Immunizations have been all over the news lately, even entering the political debates. A couple of the discoveries have confirmed clinical impressions, including some I shared with you before.
As I mentioned in an earlier newsletter, the current whooping cough (pertusis) epidemic has been remarkable to me because, while I have had patients with whooping cough almost every year for the last 25 years, I have not had a single patient with whopping cough during what is supposedly a revolutionary epidemic. Why is that?

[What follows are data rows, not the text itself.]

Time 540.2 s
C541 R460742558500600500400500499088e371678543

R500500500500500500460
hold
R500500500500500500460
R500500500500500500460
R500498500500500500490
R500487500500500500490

Data now show that at least 80% of the children developing whooping cough in the current epidemic have been immunized as officially recommended. A brand new study of this outbreak, conducted in Marin, found that immunity is lasting only 3 years after completing the full 5 shot DTaP immunization series. Older, previously vaccinated children are now the most vulnerable to the disease. One public health response has been a call to vaccinate an even higher percentage of the population, because those who are not vaccinated must be spreading the disease, overwhelming the vaccination.
I would think that the correct conclusion would instead be to reconsider the relationship between the vaccine and the disease. Maybe the disease is evolving to outrun the vaccine? Might there even be MORE vulnerability to whooping cough among those immunized, at least after a few years, than the rest of us? Clearly the vaccine, even five shots worth, is not doing the job.
I have never been a fan of the chicken pox vaccine, and research data makes me feel like even harsher criticism is deserved. Research now indicates that immunity from the vaccine disappears after only 5 -7 years. That is a triple “ouch”, the first for the shot, the second because the shot did not protect for very long, and you can read the third in the next paragraph.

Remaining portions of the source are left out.